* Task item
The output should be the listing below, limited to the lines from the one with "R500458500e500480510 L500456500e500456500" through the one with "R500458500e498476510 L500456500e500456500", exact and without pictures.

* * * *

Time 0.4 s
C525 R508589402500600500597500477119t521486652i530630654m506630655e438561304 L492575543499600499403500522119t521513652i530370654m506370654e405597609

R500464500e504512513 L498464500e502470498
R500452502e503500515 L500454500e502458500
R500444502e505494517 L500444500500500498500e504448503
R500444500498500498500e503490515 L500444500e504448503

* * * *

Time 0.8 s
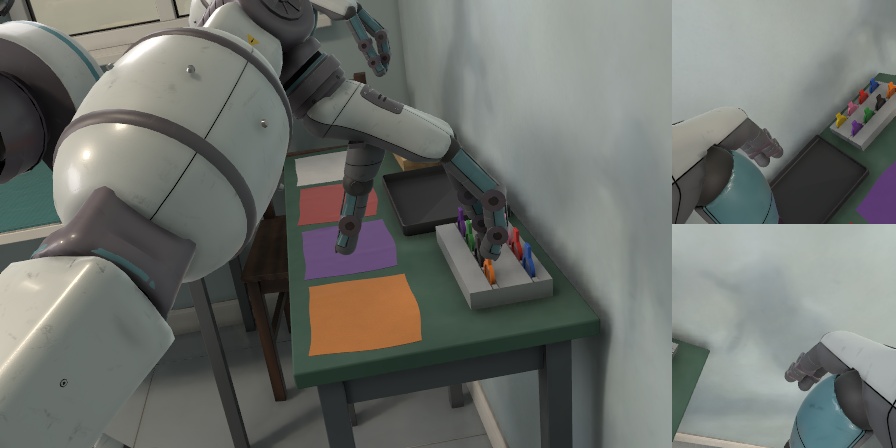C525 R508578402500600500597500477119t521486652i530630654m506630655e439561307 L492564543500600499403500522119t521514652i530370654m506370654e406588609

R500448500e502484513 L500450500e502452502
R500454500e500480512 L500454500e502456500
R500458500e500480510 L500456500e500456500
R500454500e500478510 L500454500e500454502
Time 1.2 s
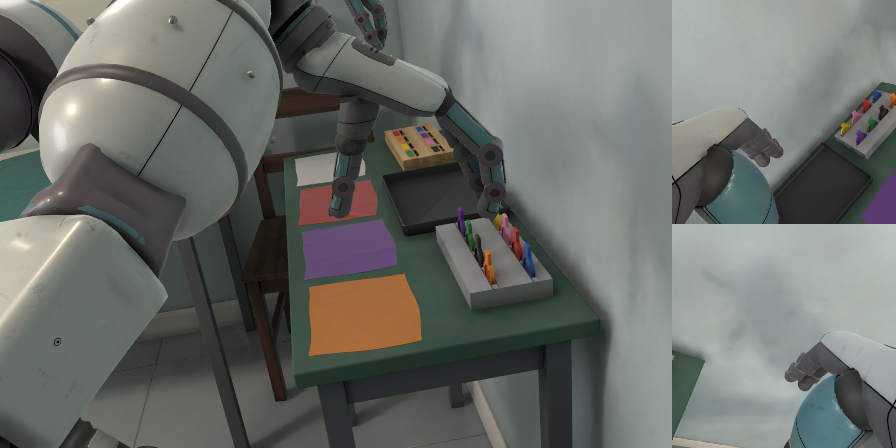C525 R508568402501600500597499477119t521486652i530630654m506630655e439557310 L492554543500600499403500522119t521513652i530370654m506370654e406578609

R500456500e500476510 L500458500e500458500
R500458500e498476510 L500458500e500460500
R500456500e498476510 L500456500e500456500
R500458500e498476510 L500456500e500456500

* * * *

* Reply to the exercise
R500458500e500480510 L500456500e500456500
R500454500e500478510 L500454500e500454502
Time 1.2 s
C525 R508568402501600500597499477119t521486652i530630654m506630655e439557310 L492554543500600499403500522119t521513652i530370654m506370654e406578609

R500456500e500476510 L500458500e500458500
R500458500e498476510 L500458500e500460500
R500456500e498476510 L500456500e500456500
R500458500e498476510 L500456500e500456500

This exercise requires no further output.